Será razoável que apenas porque a doação é feita através meios digitais, não seja tratada da mesma forma que um pequeno donativo em dinheiro?
Num mundo em que o Estado promove constantemente a consciencialização das pessoas para a necessidade de protegerem a sua privacidade e os seus dados pessoais, e prevê pesadíssimas multas para empresas que abusam desses dados, faz sentido o mesmo Estado colocar este tipo de exigências para doações individuais pouco significativas? A recolha obrigatória de todos estes dados inibe as doações do público.

A legislação europeia que deu origem a estes diploma não obrigava a isto, não era necessário ir tão longe. Foi o legislador português que tomou esta opção, de sua livre iniciativa, e relegou para a ASAE aspectos cruciais. Como órgão de polícia que é (art.15º do DL n.º 194/2012), a ASAE revelou idêntica sensibilidade, no que respeita a lidar com direitos e respeito pelo princípio da proporcionalidade, à que temos visto noutras áreas.

Restam ainda algumas escapatórias. Recorrer a plataformas estrangeiras ou fazer a recolha por meios próprios é uma forma de contornar o problema (é o caso dos projectos de jornalismo que referimos), mas também implicam desvantagens, como o pagamento de taxas de câmbio ou por pagamento ao estrangeiro e não dispor de formas de pagamento nacionais como Multibanco ou MBWay, o que por um lado inibe doações e por outro retira parte da receita ao seu destinatário.

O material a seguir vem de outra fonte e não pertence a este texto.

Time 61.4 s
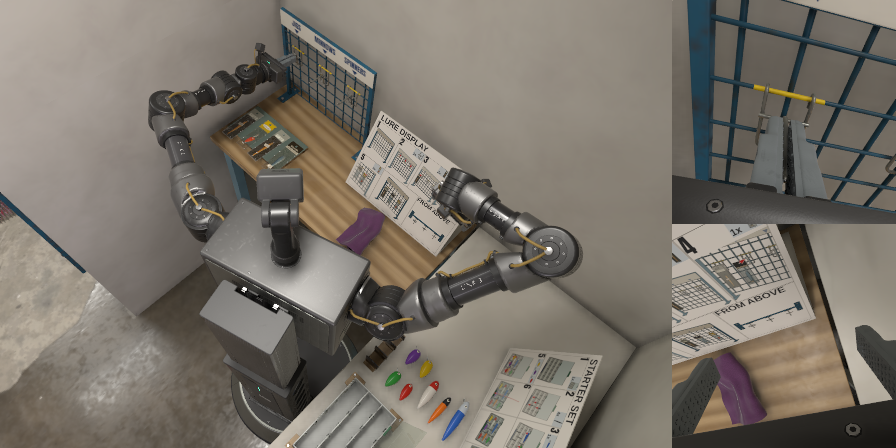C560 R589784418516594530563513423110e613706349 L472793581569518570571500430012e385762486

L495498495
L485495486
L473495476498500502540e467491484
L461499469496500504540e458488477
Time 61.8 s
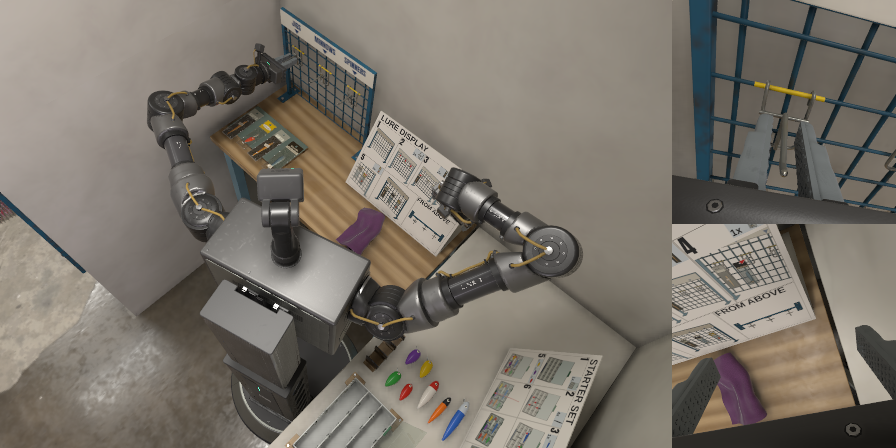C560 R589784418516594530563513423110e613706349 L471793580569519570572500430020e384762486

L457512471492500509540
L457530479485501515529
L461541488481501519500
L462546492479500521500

Mas é absolutamente indigno que, em Portugal, o Estado seja o principal obstáculo ao desenvolvimento de formas de financiamento alternativas e de novos modelos de negócio que são bastante mais ligados ao mundo digital, e que aproximam autores, artistas e outros profissionais do seu público.

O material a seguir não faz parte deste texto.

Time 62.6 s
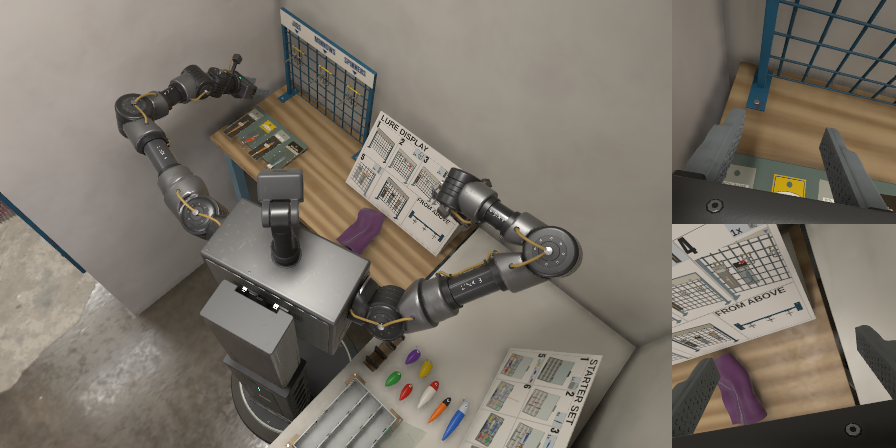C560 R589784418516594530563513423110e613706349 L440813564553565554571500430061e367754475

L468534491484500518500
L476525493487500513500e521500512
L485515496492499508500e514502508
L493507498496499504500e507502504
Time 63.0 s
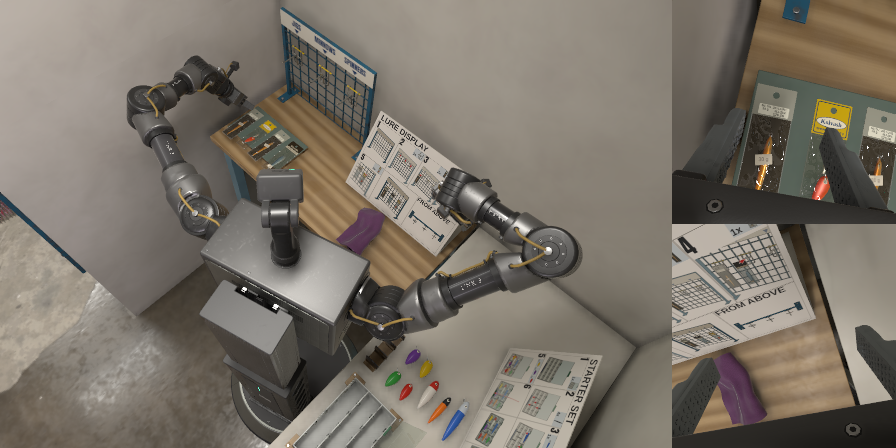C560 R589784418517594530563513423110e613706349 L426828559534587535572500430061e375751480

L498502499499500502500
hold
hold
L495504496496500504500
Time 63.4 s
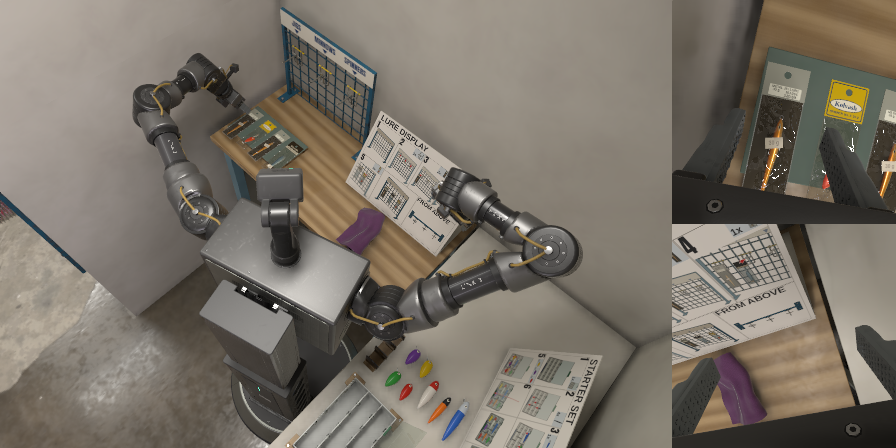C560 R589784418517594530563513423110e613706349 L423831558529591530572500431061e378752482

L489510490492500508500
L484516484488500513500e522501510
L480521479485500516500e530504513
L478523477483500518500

Este tema não é novo, mas a pandemia do COVID-19 veio colocar a autores e artistas desafios como nunca antes enfrentaram. Numa questão que é extremamente complexa, a procura por novas soluções e alternativas de sustento deveria ser incentivada ao máximo pelo Estado. Infelizmente, opções infelizes do legislador são agora um obstáculo cujos danos colaterais atingem toda uma nova ordem de grandeza.

 

Extra: Pièce de résistance

Guardámos para o fim um pormenor delicioso. Não digam a ninguém, mas aqui que ninguém nos ouve:

  • Nada garante que os dados inseridos na plataforma de crowdsourcing correspondem a quem efectivamente paga o donativo. Já dando de barato que os dados inseridos sejam verdadeiros, basta optar pelo pagamento através de referência multibanco e a plataforma deixa de conseguir verificar se quem realiza o pagamento é a mesma pessoa que fornece as suas informações pessoais e gera a referência multibanco.
    Ou seja, a lei além de abusiva, é ineficaz.

  • No entanto isso não garante o anonimato, bem pelo contrário. É que todos os pagamentos são feitos através do sistema bancário, onde todos os intervenientes estão bem identificados e já existem medidas anti-branqueamento de capitais em funcionamento.
    Portanto, além de abusiva e ineficaz, a lei é também inútil e desnecessária.